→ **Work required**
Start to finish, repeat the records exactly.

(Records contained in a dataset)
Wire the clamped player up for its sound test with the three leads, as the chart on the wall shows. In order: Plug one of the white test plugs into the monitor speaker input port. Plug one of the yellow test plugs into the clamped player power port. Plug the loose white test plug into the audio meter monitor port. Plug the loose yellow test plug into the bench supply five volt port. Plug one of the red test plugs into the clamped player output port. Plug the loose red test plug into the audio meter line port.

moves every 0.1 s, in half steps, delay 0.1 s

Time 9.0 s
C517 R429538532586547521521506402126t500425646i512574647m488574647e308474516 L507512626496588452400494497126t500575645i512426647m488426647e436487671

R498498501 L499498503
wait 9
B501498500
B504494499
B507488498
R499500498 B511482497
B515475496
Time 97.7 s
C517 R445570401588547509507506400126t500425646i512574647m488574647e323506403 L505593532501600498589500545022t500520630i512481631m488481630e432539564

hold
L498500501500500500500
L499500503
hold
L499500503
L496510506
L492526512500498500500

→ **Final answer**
Wire the clamped player up for its sound test with the three leads, as the chart on the wall shows. In order: Plug one of the white test plugs into the monitor speaker input port. Plug one of the yellow test plugs into the clamped player power port. Plug the loose white test plug into the audio meter monitor port. Plug the loose yellow test plug into the bench supply five volt port. Plug one of the red test plugs into the clamped player output port. Plug the loose red test plug into the audio meter line port.

moves every 0.1 s, in half steps, delay 0.1 s

Time 9.0 s
C517 R429538532586547521521506402126t500425646i512574647m488574647e308474516 L507512626496588452400494497126t500575645i512426647m488426647e436487671

R498498501 L499498503
wait 9
B501498500
B504494499
B507488498
R499500498 B511482497
B515475496
Time 97.7 s
C517 R445570401588547509507506400126t500425646i512574647m488574647e323506403 L505593532501600498589500545022t500520630i512481631m488481630e432539564

hold
L498500501500500500500
L499500503
hold
L499500503
L496510506
L492526512500498500500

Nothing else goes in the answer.